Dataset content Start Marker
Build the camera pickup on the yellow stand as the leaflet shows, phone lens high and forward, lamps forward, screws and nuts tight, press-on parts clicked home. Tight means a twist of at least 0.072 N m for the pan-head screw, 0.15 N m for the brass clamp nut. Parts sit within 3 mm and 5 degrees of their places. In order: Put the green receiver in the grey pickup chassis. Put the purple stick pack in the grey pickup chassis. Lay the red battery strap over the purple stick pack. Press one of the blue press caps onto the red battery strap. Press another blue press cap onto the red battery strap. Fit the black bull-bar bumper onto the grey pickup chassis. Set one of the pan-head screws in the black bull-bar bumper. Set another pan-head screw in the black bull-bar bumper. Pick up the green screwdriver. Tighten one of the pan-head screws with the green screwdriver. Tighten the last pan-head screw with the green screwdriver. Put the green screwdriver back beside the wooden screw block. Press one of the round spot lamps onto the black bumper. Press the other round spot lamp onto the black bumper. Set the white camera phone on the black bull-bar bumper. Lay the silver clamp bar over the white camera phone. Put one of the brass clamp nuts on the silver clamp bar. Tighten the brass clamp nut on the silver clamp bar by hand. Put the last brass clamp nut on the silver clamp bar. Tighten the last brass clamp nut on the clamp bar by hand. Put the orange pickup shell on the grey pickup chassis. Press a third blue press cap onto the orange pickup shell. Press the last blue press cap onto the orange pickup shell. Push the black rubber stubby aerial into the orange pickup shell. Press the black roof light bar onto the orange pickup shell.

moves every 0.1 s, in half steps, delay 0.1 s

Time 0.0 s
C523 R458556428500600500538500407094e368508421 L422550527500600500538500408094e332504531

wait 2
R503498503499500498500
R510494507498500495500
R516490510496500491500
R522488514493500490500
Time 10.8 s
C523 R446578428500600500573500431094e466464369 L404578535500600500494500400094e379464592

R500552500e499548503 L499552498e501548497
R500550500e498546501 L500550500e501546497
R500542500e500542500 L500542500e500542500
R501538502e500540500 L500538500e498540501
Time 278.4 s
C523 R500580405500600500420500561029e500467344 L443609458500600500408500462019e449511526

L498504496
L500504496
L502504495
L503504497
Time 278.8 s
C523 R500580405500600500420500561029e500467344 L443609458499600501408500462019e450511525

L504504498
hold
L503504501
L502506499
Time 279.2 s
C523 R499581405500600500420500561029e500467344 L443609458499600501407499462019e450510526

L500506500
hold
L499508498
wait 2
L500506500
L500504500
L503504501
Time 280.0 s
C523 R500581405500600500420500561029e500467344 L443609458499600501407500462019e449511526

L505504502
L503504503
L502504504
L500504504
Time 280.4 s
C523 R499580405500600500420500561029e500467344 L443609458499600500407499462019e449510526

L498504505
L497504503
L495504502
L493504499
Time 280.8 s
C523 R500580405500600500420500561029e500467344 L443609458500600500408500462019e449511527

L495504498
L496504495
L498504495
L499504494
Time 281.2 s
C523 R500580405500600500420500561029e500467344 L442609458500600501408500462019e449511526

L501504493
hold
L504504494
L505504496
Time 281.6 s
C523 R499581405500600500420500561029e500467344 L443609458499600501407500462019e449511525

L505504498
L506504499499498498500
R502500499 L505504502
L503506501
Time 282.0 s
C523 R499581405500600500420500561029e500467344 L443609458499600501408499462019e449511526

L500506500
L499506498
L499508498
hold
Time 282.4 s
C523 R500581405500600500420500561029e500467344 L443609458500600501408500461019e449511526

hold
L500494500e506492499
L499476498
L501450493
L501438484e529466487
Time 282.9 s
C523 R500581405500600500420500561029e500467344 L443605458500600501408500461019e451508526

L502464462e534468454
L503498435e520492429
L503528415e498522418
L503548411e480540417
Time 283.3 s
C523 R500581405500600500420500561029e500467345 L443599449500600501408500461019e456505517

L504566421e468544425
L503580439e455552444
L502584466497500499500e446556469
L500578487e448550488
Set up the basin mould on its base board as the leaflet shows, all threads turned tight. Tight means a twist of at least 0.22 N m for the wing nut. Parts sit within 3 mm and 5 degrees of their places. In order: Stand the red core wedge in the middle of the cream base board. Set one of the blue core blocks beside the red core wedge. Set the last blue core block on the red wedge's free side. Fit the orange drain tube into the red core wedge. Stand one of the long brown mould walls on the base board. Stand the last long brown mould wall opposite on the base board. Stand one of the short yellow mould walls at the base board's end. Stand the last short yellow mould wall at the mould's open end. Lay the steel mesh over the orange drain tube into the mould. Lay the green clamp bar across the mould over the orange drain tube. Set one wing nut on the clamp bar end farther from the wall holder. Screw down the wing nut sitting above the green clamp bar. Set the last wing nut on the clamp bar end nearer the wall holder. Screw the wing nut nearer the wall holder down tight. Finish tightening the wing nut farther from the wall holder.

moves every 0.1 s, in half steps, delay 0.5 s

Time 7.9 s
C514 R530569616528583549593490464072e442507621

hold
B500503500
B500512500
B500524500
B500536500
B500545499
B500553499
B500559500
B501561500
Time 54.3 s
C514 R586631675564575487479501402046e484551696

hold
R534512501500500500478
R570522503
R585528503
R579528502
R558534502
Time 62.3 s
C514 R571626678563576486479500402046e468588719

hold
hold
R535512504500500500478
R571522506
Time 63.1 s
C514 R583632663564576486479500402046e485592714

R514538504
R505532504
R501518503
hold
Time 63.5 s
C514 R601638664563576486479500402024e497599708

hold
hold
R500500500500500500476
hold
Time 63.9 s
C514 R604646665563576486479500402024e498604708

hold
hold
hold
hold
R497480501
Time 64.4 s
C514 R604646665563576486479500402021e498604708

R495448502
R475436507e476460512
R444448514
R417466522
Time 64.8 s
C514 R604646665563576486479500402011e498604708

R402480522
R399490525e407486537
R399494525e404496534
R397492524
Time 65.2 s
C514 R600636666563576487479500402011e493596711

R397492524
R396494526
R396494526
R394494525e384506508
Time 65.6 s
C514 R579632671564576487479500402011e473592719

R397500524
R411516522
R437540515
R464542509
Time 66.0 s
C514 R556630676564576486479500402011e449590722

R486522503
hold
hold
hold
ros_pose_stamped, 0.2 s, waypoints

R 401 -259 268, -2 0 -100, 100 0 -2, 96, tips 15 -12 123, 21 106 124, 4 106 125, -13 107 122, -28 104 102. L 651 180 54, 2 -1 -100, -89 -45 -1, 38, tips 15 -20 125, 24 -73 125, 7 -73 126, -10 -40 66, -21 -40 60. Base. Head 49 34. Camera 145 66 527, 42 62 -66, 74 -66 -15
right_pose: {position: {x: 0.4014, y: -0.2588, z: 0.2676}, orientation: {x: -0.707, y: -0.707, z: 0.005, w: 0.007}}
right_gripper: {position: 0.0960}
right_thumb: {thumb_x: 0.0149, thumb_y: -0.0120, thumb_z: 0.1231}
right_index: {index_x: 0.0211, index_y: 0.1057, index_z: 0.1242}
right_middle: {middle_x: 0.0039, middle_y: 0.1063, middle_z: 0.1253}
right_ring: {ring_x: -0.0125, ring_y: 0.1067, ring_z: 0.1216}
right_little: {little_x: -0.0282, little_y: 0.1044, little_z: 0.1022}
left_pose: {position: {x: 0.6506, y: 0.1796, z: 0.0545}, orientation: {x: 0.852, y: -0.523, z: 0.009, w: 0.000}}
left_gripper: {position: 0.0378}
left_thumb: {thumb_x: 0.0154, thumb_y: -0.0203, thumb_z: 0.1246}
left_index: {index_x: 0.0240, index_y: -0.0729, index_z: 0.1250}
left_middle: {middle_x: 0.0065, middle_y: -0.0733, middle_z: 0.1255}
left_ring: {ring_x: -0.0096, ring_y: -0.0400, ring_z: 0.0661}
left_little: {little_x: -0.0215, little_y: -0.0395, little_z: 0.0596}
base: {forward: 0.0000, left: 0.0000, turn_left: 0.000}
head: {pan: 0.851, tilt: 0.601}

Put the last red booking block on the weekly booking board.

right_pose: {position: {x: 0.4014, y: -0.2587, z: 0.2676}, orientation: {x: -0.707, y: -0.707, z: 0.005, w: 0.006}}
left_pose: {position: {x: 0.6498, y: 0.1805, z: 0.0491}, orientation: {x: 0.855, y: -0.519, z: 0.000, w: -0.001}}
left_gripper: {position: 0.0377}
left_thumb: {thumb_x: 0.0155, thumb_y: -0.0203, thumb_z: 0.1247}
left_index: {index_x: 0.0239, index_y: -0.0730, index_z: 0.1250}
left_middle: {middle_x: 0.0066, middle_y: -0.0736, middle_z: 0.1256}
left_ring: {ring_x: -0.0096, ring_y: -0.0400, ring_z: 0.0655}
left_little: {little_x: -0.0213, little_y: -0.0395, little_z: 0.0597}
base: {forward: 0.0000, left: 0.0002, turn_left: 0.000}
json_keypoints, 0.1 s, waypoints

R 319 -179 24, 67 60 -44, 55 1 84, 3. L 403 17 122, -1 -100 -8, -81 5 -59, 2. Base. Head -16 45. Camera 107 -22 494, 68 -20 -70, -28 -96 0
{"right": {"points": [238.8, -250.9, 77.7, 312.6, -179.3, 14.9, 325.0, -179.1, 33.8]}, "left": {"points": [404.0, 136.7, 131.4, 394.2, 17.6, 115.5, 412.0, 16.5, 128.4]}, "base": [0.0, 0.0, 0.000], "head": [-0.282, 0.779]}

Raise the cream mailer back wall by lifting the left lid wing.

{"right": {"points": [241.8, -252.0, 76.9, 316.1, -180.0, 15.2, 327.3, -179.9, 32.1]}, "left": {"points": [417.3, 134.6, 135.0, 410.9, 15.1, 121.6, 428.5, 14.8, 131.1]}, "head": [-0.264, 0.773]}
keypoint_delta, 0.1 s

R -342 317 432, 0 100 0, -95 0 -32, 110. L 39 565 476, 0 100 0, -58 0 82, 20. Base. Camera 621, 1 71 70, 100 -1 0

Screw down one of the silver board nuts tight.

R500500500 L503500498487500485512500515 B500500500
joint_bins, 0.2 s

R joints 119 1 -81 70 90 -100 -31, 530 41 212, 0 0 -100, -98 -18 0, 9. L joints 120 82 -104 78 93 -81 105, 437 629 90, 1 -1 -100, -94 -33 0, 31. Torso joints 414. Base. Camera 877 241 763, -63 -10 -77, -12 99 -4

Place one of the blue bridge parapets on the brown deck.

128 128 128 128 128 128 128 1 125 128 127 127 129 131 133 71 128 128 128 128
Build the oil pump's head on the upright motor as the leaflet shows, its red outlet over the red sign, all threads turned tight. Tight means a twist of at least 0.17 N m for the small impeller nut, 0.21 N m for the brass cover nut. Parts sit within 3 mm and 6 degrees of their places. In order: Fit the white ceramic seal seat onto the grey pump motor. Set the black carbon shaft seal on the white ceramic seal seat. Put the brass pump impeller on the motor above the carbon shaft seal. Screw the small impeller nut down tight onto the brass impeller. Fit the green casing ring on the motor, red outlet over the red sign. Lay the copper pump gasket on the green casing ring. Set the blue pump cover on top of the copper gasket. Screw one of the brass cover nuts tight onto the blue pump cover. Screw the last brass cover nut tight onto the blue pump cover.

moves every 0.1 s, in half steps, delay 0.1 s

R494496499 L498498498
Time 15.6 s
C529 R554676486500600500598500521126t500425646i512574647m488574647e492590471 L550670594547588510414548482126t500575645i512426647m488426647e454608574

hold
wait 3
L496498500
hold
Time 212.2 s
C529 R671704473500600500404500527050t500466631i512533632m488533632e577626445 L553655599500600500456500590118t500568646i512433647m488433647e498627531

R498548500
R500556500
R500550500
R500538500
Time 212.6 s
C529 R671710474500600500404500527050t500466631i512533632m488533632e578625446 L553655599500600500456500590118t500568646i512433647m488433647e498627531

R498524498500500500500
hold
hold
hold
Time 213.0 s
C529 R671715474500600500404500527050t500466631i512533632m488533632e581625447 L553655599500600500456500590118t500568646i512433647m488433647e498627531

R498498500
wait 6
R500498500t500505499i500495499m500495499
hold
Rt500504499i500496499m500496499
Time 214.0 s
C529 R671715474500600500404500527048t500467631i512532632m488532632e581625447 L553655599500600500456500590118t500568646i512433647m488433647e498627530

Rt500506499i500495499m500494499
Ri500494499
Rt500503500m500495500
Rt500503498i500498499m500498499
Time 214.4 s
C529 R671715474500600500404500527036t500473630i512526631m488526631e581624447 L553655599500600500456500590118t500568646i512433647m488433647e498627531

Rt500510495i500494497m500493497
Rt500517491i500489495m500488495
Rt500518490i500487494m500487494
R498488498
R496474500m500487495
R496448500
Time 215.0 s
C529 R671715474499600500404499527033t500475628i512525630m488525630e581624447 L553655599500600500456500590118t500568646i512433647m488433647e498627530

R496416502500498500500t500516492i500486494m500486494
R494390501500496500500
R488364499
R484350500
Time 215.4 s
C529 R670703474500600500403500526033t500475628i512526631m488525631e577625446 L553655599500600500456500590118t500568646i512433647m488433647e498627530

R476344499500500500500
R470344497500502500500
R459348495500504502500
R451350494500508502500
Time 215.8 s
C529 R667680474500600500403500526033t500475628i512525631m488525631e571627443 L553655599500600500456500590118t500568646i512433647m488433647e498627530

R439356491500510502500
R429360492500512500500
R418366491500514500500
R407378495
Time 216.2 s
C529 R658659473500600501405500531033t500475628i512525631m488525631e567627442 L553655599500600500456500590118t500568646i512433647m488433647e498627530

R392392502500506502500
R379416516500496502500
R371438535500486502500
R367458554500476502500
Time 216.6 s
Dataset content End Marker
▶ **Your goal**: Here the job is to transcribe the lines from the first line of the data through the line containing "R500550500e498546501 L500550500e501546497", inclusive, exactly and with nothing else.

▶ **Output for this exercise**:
Build the camera pickup on the yellow stand as the leaflet shows, phone lens high and forward, lamps forward, screws and nuts tight, press-on parts clicked home. Tight means a twist of at least 0.072 N m for the pan-head screw, 0.15 N m for the brass clamp nut. Parts sit within 3 mm and 5 degrees of their places. In order: Put the green receiver in the grey pickup chassis. Put the purple stick pack in the grey pickup chassis. Lay the red battery strap over the purple stick pack. Press one of the blue press caps onto the red battery strap. Press another blue press cap onto the red battery strap. Fit the black bull-bar bumper onto the grey pickup chassis. Set one of the pan-head screws in the black bull-bar bumper. Set another pan-head screw in the black bull-bar bumper. Pick up the green screwdriver. Tighten one of the pan-head screws with the green screwdriver. Tighten the last pan-head screw with the green screwdriver. Put the green screwdriver back beside the wooden screw block. Press one of the round spot lamps onto the black bumper. Press the other round spot lamp onto the black bumper. Set the white camera phone on the black bull-bar bumper. Lay the silver clamp bar over the white camera phone. Put one of the brass clamp nuts on the silver clamp bar. Tighten the brass clamp nut on the silver clamp bar by hand. Put the last brass clamp nut on the silver clamp bar. Tighten the last brass clamp nut on the clamp bar by hand. Put the orange pickup shell on the grey pickup chassis. Press a third blue press cap onto the orange pickup shell. Press the last blue press cap onto the orange pickup shell. Push the black rubber stubby aerial into the orange pickup shell. Press the black roof light bar onto the orange pickup shell.

moves every 0.1 s, in half steps, delay 0.1 s

Time 0.0 s
C523 R458556428500600500538500407094e368508421 L422550527500600500538500408094e332504531

wait 2
R503498503499500498500
R510494507498500495500
R516490510496500491500
R522488514493500490500
Time 10.8 s
C523 R446578428500600500573500431094e466464369 L404578535500600500494500400094e379464592

R500552500e499548503 L499552498e501548497
R500550500e498546501 L500550500e501546497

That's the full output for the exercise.